To get started you'll need to create a user that you would like to use within the app (we recommend creating a specific user for performing the test rather than using "real" credentials). You will also need to install the jdk if you are not setup for Java development.
-
Create a space auditor user. The application needs this user to read logs. Because its credentials will be stored in an environment variable in CF, these credentials should not belong to any real user. An example set of commands to create a user:
ORG=my-org SPACE=my-space [email protected] PASSWORD=fancy-password cf create-user <username> <password> cf set-space-role <username> <org> <space> SpaceAuditor
-
git clone https://github.com/cloudfoundry-incubator/cf-logmon cd cf-logmon bin/deploy.rb
Then visit https://cf-logmon.$CF_DOMAIN
.
You should start seeing data within 5 minutes.
We've found that statistics become more valuable after 24 hours (or after a typical business day).
The following environment variables are used to configure test output and rates:
-
LOGMON_SKIP_CERT_VERIFY
- Whether to skip ssl validation when connecting to CF -
LOGMON_PRODUCTION_LOG_CYCLES
- The number of logs to emit during each test -
LOGMON_PRODUCTION_LOG_DURATION_MILLIS
- The amount of time in milliseconds during which the logs will be emitted. -
LOGMON_PRODUCTION_LOG_BYTE_SIZE
- The byte size of the log message to emit.
It is also possible to configure various wait times:
LOGMON_TIME_BETWEEN_TESTS_MILLIS
- The amount of time to wait between each "test"LOGMON_CONSUMPTION_POST_PRODUCTION_WAIT_TIME_MILLIS
- The amount of time to wait after production completes for all created logs to drain.LOGMON_PRODUCTION_INITIAL_DELAY_MILLIS
- The amount of time to allow a log consumption connection to start before producing logs.
Important Do not scale this application beyond a single instance. Nothing is done to distinquish app instances when consuming logs.
This application includes a simple user interface for understanding your loss rate over the last 24 hours. The chart shoes the specific performance over the last 24 hours. The anamoly journal shows events when your log reliability rates falls below 99% (warning) and 90% (alert). This is a general guide to help operators better understand how to configure metrics.
This application works best whenbound to the metrics-forwarder service. This allows the following metrics to be emitted by the application.
metrics_forwarder.gauge.logmon.logs_produced
metrics_forwarder.gauge.logmon.logs_consumed
The metrics are tagged with the application GUID of the app that is pushed.
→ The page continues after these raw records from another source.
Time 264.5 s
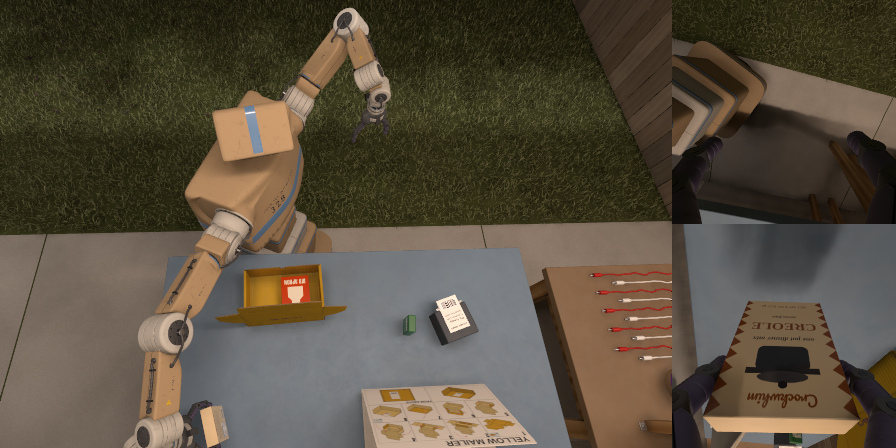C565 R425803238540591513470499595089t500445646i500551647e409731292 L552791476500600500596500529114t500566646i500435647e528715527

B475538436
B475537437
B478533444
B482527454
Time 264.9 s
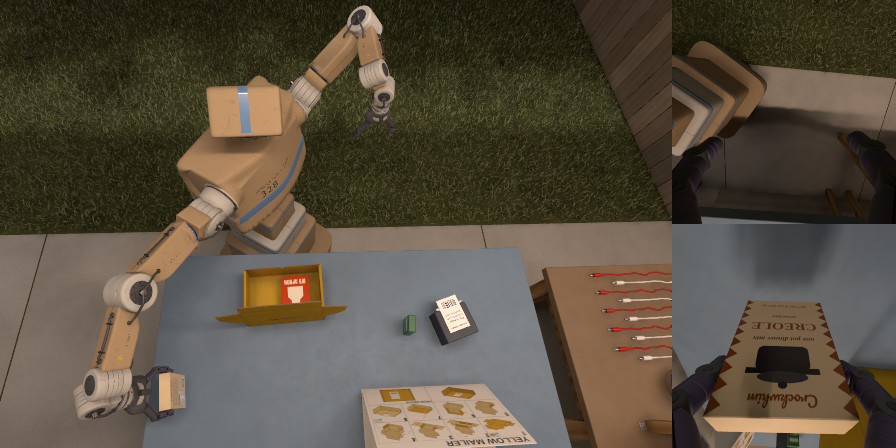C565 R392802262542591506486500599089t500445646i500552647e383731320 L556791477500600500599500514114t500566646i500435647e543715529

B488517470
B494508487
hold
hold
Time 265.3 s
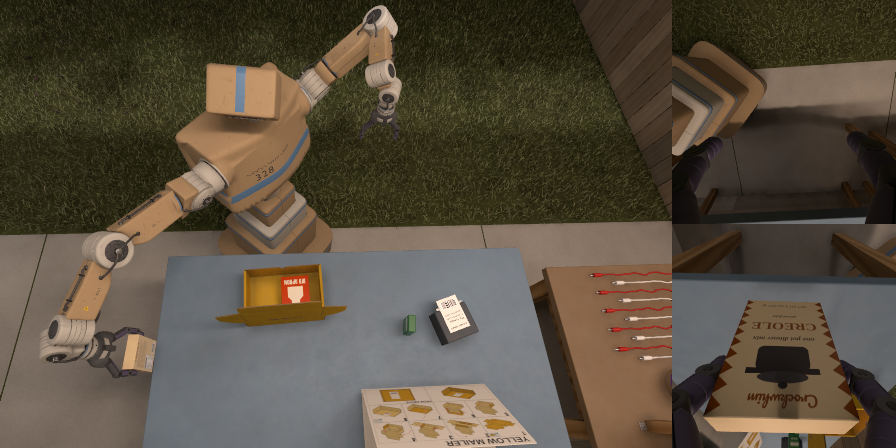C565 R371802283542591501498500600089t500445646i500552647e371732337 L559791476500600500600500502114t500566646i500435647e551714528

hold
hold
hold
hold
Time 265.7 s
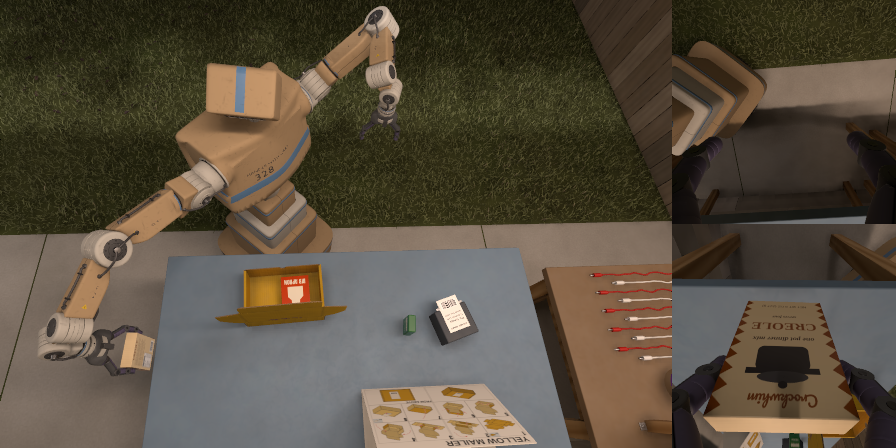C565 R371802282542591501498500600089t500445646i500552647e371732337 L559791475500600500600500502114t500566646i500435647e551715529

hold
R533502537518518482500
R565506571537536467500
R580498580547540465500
Due to the challenges of distributed systems, and untracked srouces of loss in the Loggregator system setting Service Level Objectives for message reliability has been difficult using whitebox monitoring tools. The Loggregator team developed series of blackbox tests to monitor and mesaure message reliability. This was developed as a stand alone applications through a collaboration with Pivotal Labs in Denver.